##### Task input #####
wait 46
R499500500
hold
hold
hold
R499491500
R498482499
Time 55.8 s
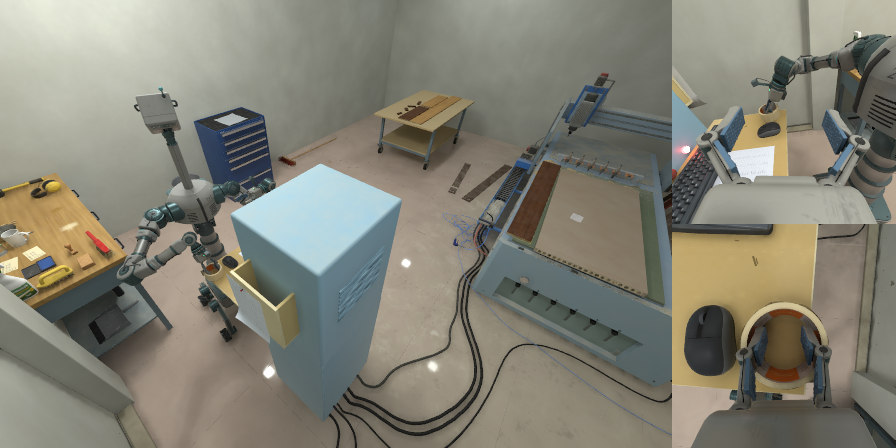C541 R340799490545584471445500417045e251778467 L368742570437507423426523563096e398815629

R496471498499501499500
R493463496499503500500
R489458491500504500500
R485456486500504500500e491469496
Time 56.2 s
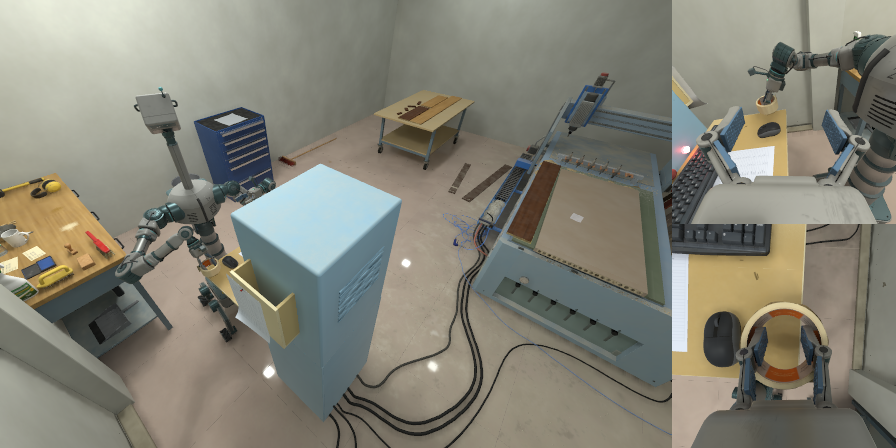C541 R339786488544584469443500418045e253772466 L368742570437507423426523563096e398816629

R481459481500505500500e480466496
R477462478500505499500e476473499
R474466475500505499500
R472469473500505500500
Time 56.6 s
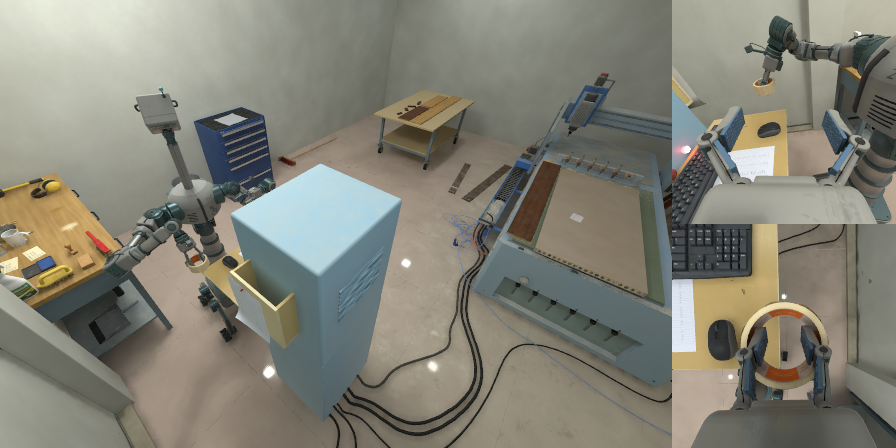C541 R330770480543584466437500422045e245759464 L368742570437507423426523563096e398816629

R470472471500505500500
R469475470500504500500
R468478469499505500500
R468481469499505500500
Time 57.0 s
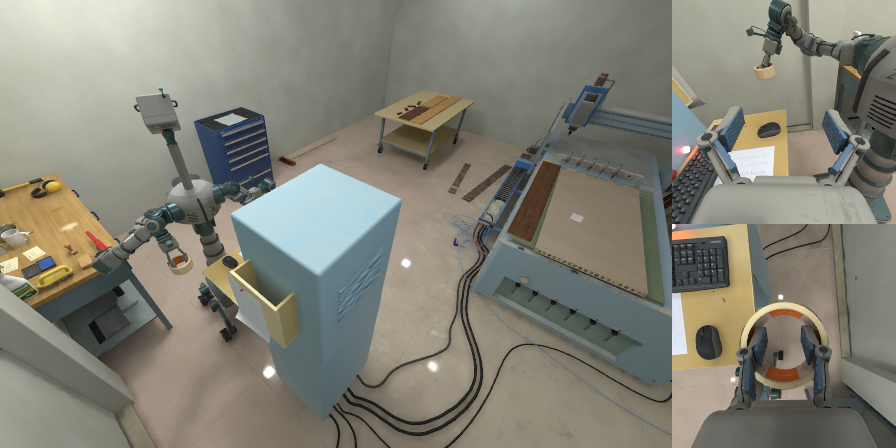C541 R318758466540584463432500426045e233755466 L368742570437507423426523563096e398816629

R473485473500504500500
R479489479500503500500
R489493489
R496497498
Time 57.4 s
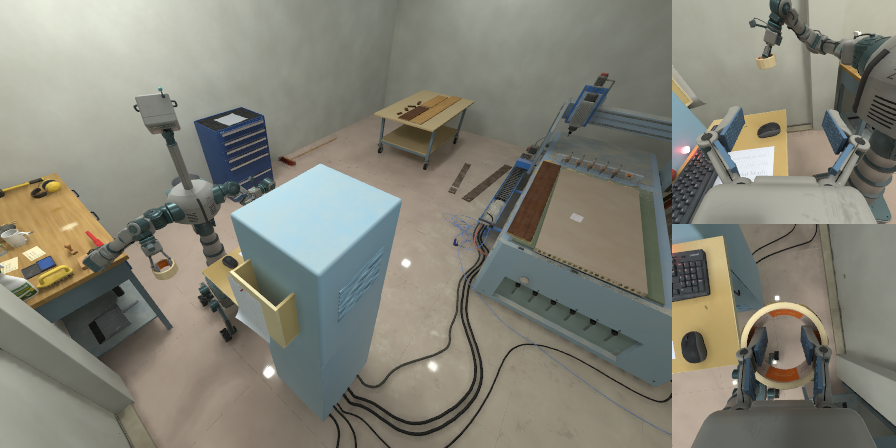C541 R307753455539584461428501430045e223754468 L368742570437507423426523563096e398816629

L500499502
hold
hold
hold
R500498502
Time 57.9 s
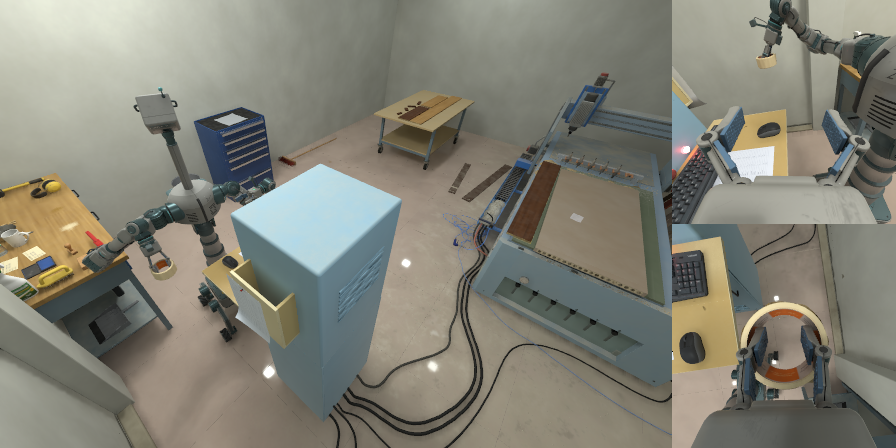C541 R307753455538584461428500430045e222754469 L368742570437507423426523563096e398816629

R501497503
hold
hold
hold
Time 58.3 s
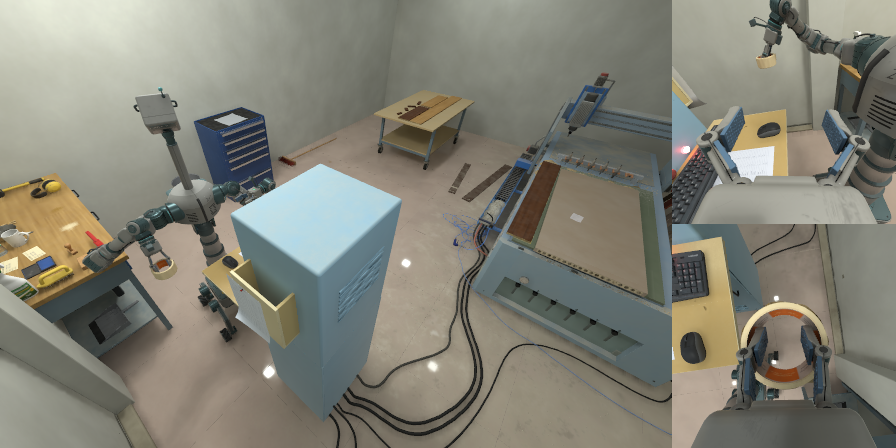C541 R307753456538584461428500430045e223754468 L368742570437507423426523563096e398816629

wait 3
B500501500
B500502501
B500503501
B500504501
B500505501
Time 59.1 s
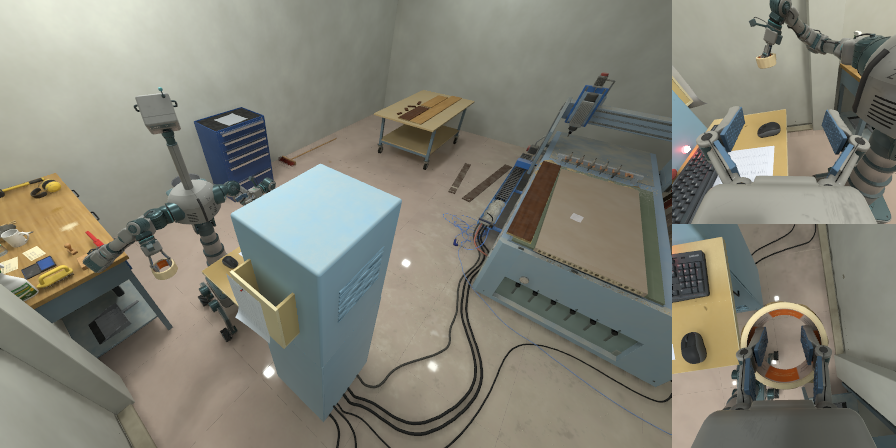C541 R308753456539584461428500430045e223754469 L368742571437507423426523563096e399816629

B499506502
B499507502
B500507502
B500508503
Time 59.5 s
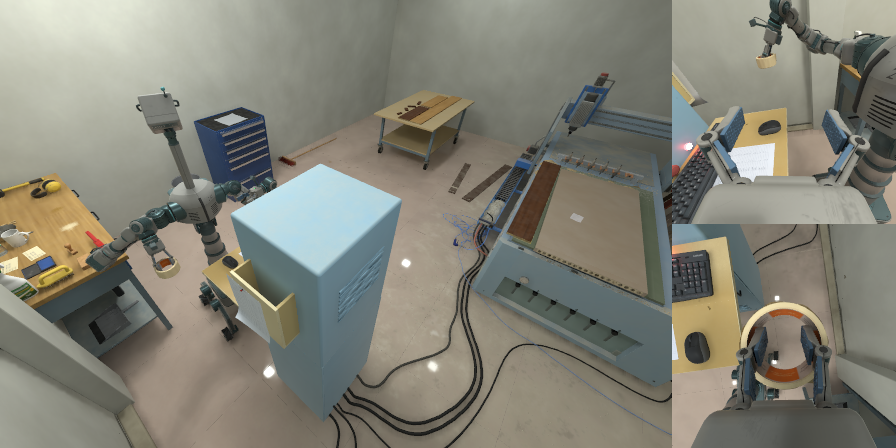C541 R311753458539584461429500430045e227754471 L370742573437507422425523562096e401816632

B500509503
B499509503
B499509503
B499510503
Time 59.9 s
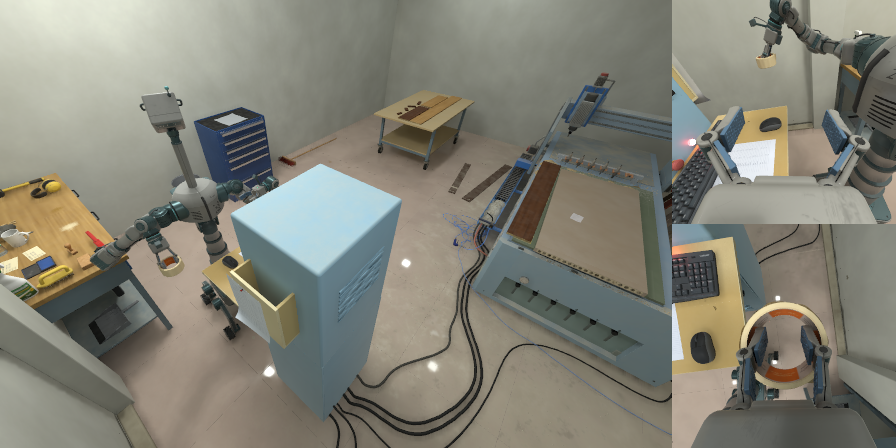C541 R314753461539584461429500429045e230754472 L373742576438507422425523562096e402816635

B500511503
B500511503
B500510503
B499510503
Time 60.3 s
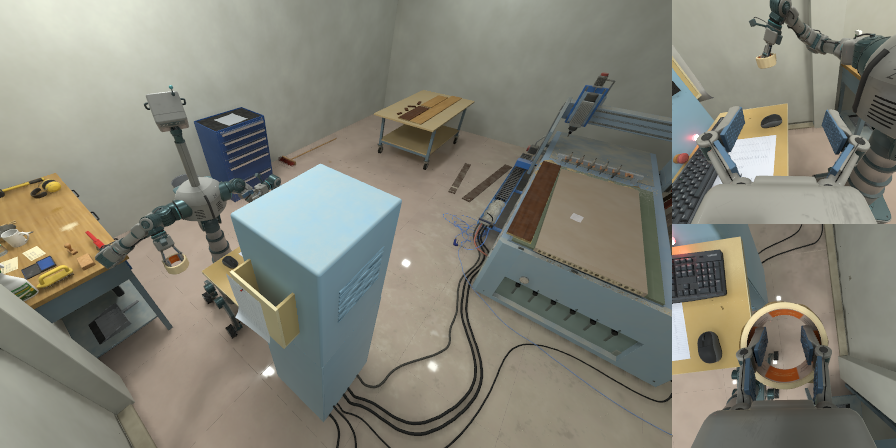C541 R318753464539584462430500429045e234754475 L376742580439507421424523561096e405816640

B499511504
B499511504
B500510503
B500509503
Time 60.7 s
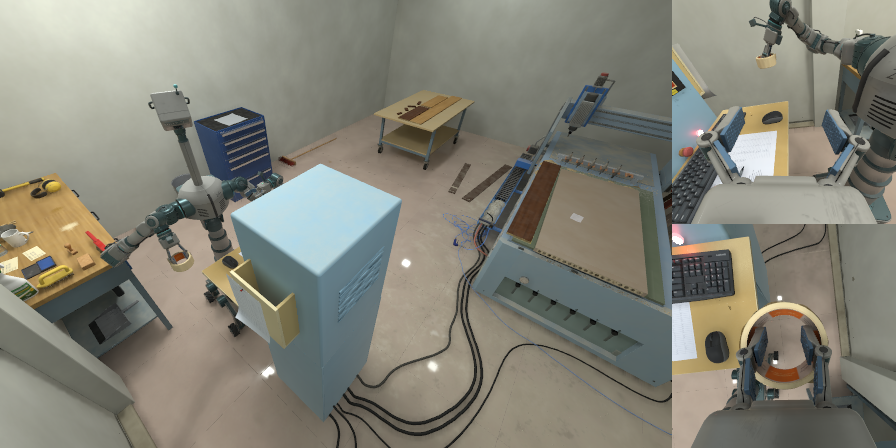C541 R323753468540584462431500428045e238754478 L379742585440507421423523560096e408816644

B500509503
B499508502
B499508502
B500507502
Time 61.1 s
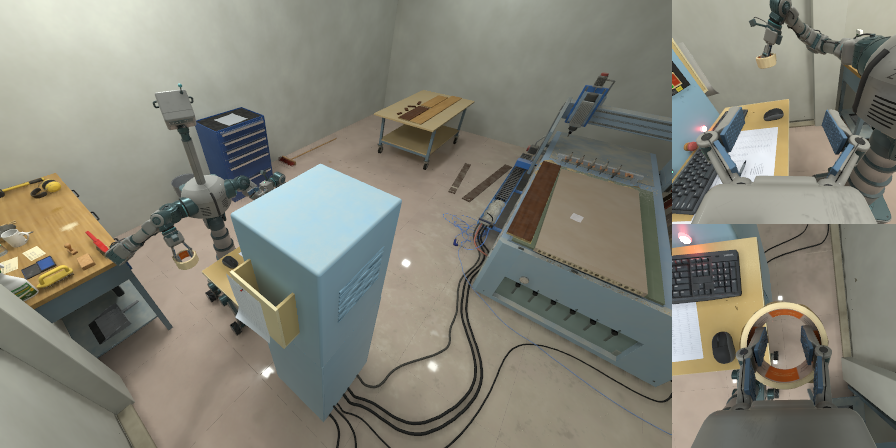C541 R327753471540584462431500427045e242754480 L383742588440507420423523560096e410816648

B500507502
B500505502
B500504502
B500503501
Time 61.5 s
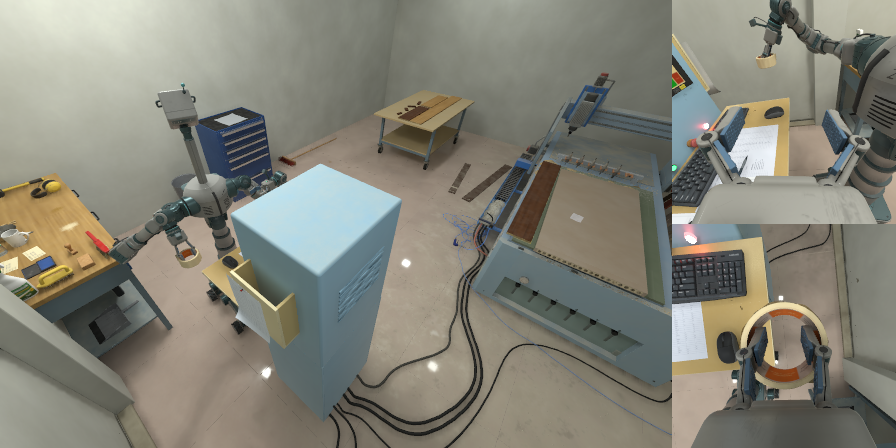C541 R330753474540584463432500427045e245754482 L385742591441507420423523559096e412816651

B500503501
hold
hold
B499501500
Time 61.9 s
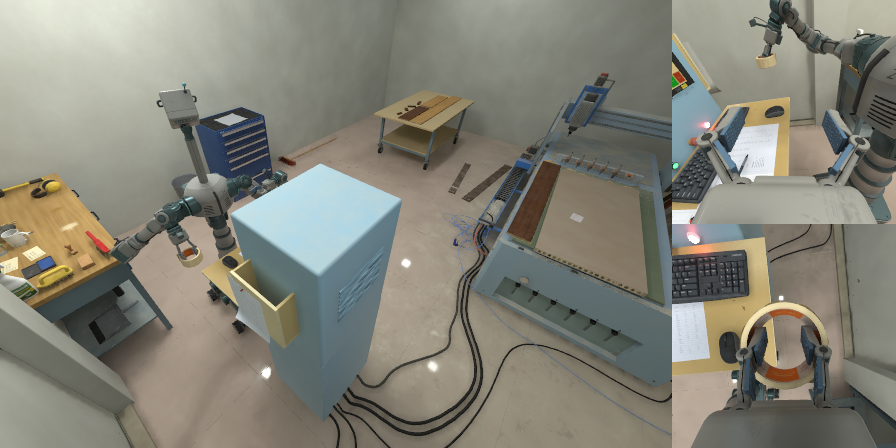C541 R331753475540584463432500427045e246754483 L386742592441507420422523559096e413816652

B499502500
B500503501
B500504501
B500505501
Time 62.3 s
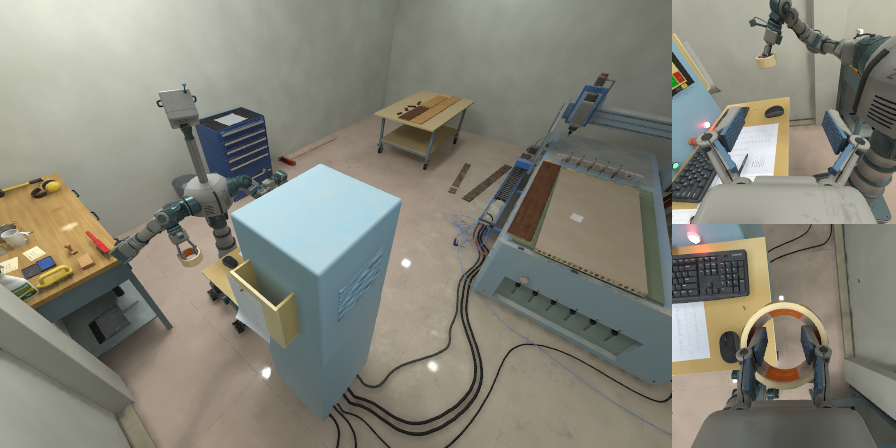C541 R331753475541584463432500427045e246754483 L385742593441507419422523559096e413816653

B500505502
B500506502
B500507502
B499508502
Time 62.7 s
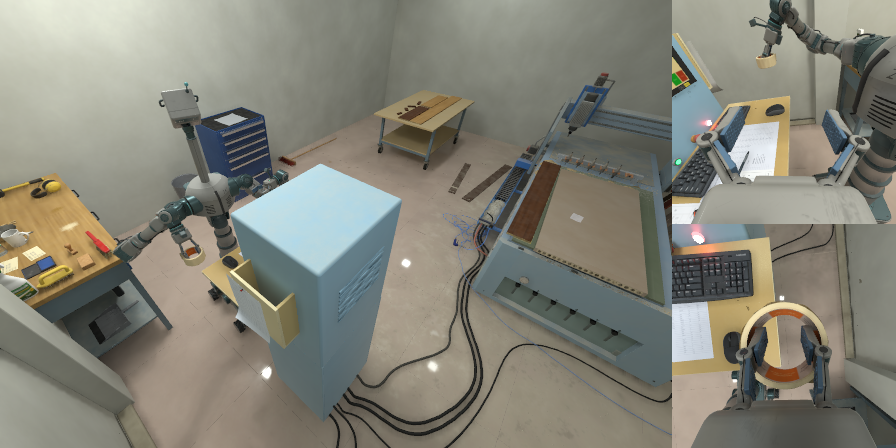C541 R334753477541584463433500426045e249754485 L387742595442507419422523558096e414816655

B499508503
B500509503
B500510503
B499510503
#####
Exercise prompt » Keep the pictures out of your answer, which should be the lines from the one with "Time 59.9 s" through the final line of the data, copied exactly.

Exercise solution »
Time 59.9 s
C541 R314753461539584461429500429045e230754472 L373742576438507422425523562096e402816635

B500511503
B500511503
B500510503
B499510503
Time 60.3 s
C541 R318753464539584462430500429045e234754475 L376742580439507421424523561096e405816640

B499511504
B499511504
B500510503
B500509503
Time 60.7 s
C541 R323753468540584462431500428045e238754478 L379742585440507421423523560096e408816644

B500509503
B499508502
B499508502
B500507502
Time 61.1 s
C541 R327753471540584462431500427045e242754480 L383742588440507420423523560096e410816648

B500507502
B500505502
B500504502
B500503501
Time 61.5 s
C541 R330753474540584463432500427045e245754482 L385742591441507420423523559096e412816651

B500503501
hold
hold
B499501500
Time 61.9 s
C541 R331753475540584463432500427045e246754483 L386742592441507420422523559096e413816652

B499502500
B500503501
B500504501
B500505501
Time 62.3 s
C541 R331753475541584463432500427045e246754483 L385742593441507419422523559096e413816653

B500505502
B500506502
B500507502
B499508502
Time 62.7 s
C541 R334753477541584463433500426045e249754485 L387742595442507419422523558096e414816655

B499508503
B500509503
B500510503
B499510503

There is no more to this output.